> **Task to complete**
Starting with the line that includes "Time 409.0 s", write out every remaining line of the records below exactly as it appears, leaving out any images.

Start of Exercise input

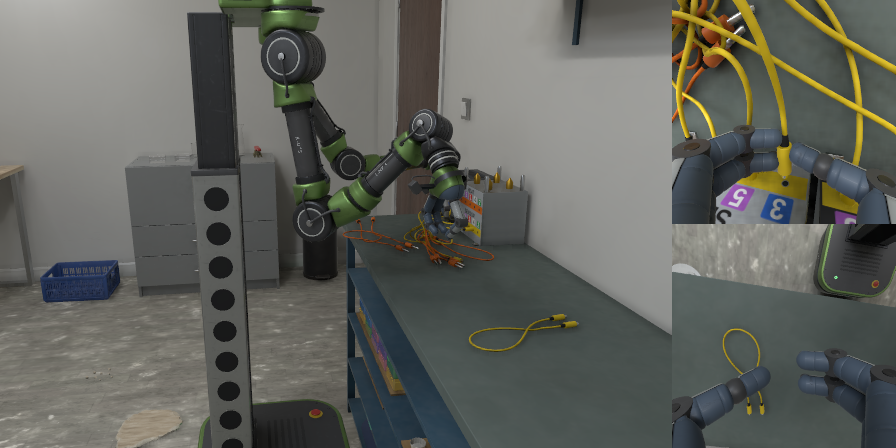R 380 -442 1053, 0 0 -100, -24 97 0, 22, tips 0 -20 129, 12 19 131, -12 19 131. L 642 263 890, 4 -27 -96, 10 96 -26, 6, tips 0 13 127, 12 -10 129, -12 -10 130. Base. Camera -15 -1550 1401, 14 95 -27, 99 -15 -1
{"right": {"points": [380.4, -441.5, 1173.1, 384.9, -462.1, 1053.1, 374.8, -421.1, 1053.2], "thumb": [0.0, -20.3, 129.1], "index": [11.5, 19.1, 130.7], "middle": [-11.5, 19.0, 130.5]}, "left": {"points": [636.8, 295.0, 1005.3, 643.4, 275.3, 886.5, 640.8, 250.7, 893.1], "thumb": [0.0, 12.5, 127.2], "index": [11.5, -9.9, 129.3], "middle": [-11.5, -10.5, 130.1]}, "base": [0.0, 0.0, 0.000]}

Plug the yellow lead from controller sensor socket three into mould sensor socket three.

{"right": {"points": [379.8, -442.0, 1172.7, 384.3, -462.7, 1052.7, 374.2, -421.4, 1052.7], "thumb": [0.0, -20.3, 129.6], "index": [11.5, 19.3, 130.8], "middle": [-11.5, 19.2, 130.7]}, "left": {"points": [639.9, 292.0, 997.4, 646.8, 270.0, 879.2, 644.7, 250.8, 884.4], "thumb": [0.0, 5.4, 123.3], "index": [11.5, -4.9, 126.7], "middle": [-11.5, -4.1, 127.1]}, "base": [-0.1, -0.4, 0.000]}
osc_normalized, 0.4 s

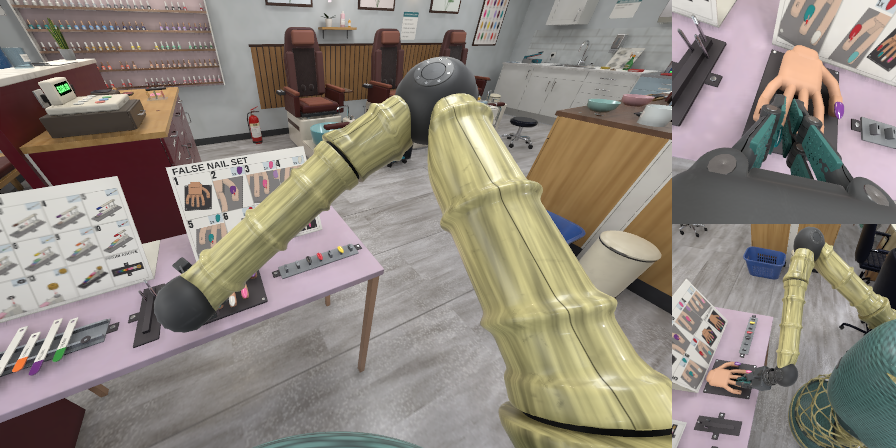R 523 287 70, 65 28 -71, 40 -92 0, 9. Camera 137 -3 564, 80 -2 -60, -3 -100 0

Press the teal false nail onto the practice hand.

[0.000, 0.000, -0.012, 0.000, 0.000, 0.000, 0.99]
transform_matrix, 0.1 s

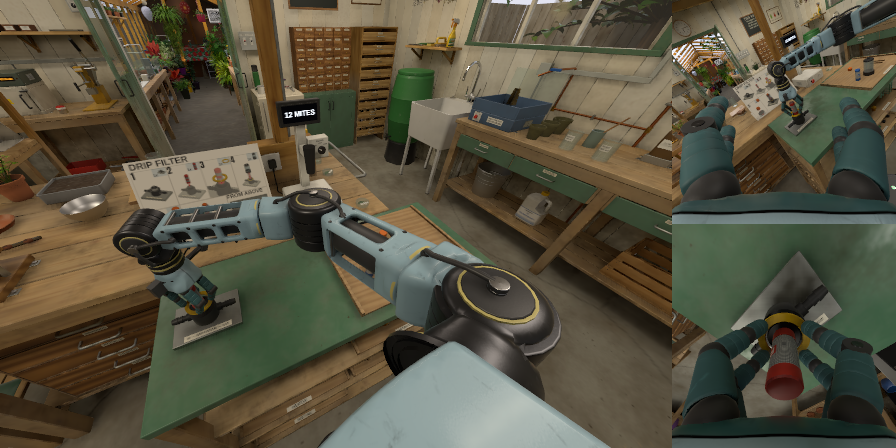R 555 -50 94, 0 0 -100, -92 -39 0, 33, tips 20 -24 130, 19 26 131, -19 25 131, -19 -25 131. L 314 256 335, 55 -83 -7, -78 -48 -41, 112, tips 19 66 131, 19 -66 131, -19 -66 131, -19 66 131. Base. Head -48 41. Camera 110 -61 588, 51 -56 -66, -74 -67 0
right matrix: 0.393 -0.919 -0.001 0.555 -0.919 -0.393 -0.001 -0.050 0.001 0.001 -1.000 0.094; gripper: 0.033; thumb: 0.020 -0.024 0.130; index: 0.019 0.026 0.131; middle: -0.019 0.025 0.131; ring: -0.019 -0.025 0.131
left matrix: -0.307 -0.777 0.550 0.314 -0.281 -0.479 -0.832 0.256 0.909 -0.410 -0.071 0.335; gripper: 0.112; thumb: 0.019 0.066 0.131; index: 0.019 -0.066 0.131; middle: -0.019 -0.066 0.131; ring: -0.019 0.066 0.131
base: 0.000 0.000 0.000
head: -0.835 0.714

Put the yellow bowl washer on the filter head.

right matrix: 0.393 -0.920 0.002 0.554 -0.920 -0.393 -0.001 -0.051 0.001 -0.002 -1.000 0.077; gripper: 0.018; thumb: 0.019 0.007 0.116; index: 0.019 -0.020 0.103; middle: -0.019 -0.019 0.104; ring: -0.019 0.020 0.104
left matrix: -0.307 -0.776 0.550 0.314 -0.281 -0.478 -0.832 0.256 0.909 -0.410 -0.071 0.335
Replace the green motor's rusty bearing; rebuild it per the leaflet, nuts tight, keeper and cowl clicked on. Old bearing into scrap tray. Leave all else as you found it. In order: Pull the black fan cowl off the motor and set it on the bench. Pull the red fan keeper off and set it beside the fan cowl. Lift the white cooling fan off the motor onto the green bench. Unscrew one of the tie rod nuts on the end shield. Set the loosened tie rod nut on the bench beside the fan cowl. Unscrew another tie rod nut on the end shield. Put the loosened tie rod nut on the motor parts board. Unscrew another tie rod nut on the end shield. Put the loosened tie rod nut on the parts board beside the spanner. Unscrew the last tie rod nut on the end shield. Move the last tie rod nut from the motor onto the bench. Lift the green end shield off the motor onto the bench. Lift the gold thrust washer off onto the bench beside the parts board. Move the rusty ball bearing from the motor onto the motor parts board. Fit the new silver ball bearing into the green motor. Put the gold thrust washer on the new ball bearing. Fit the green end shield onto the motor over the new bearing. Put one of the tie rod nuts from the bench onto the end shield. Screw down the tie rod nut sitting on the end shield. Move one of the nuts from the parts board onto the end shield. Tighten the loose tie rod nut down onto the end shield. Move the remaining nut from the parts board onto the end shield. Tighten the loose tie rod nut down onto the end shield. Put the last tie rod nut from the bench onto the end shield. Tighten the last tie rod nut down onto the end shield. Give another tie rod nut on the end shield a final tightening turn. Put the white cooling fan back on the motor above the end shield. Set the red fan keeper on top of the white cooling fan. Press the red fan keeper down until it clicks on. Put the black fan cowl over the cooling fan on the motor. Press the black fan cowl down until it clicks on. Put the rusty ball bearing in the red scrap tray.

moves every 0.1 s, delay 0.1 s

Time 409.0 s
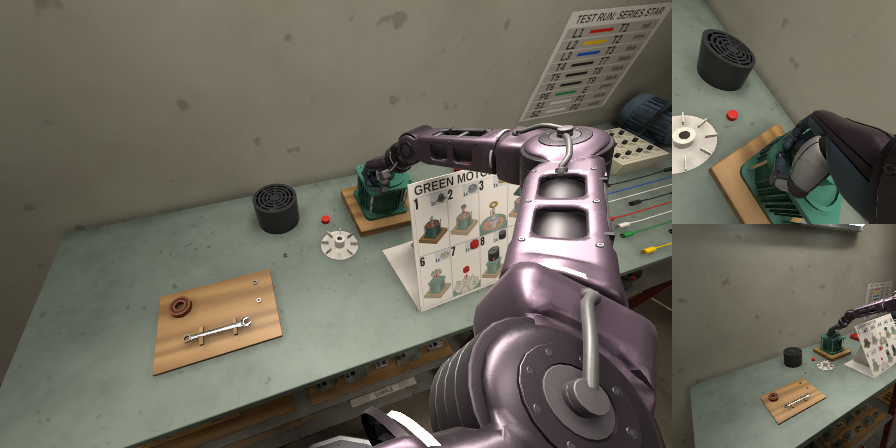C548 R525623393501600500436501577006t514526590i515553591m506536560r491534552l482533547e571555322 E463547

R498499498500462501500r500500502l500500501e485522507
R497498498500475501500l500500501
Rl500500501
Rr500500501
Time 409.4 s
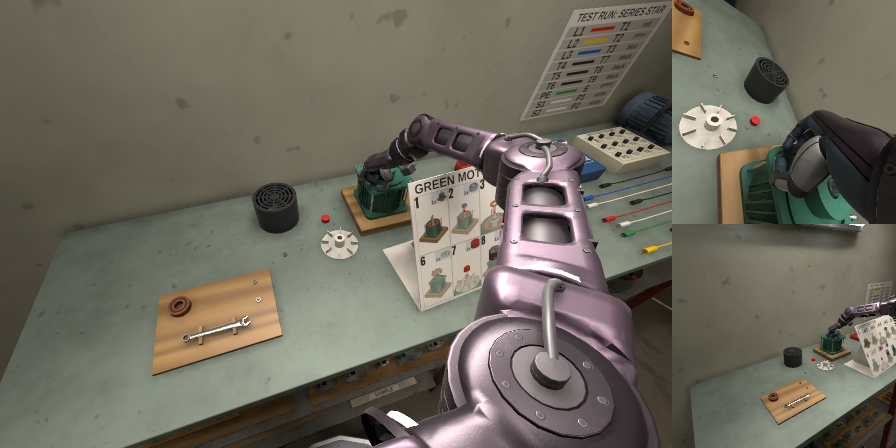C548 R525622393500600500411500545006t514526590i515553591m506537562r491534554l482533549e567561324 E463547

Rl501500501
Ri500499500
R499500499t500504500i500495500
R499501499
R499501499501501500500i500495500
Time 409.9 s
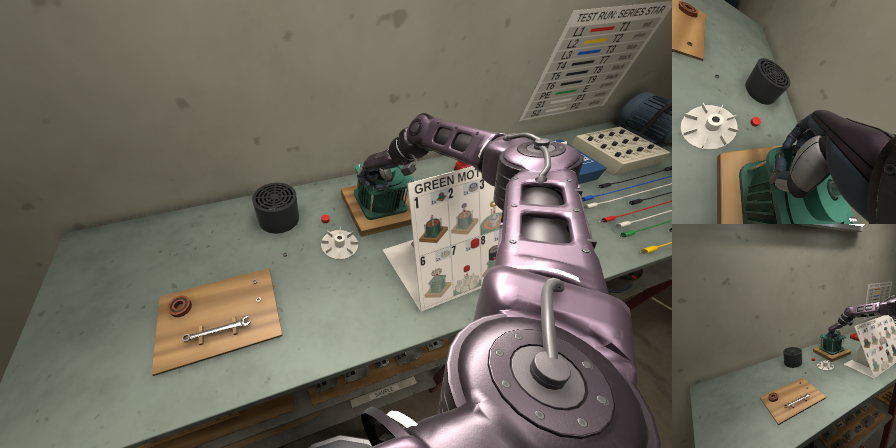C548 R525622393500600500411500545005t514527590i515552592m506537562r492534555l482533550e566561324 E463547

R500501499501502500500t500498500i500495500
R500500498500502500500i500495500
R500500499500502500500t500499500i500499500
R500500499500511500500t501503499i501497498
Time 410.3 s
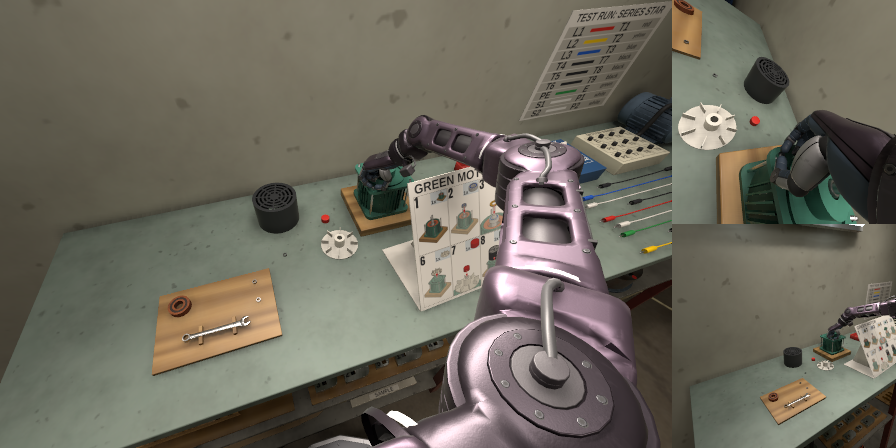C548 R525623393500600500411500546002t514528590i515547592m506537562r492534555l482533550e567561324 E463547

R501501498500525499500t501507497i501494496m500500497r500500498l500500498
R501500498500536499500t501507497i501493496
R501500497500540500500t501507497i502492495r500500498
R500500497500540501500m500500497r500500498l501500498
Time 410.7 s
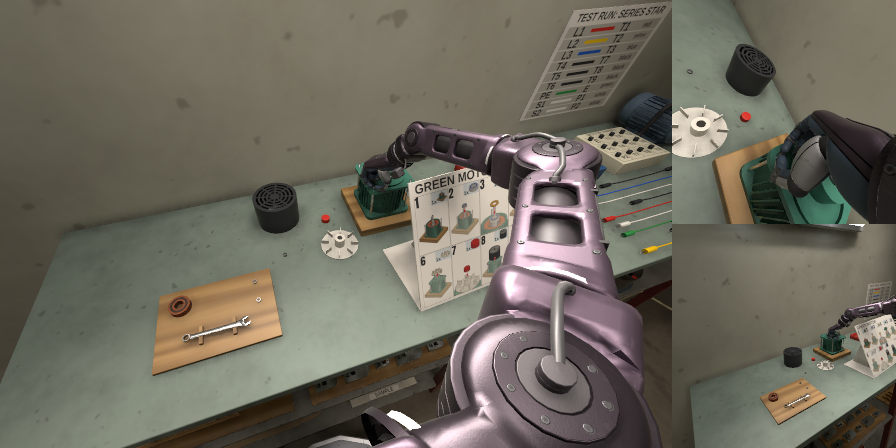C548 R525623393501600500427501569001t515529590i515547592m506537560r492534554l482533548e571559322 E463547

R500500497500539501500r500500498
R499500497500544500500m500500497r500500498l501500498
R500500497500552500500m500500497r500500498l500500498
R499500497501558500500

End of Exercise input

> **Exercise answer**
Time 409.0 s
C548 R525623393501600500436501577006t514526590i515553591m506536560r491534552l482533547e571555322 E463547

R498499498500462501500r500500502l500500501e485522507
R497498498500475501500l500500501
Rl500500501
Rr500500501
Time 409.4 s
C548 R525622393500600500411500545006t514526590i515553591m506537562r491534554l482533549e567561324 E463547

Rl501500501
Ri500499500
R499500499t500504500i500495500
R499501499
R499501499501501500500i500495500
Time 409.9 s
C548 R525622393500600500411500545005t514527590i515552592m506537562r492534555l482533550e566561324 E463547

R500501499501502500500t500498500i500495500
R500500498500502500500i500495500
R500500499500502500500t500499500i500499500
R500500499500511500500t501503499i501497498
Time 410.3 s
C548 R525623393500600500411500546002t514528590i515547592m506537562r492534555l482533550e567561324 E463547

R501501498500525499500t501507497i501494496m500500497r500500498l500500498
R501500498500536499500t501507497i501493496
R501500497500540500500t501507497i502492495r500500498
R500500497500540501500m500500497r500500498l501500498
Time 410.7 s
C548 R525623393501600500427501569001t515529590i515547592m506537560r492534554l482533548e571559322 E463547

R500500497500539501500r500500498
R499500497500544500500m500500497r500500498l501500498
R500500497500552500500m500500497r500500498l500500498
R499500497501558500500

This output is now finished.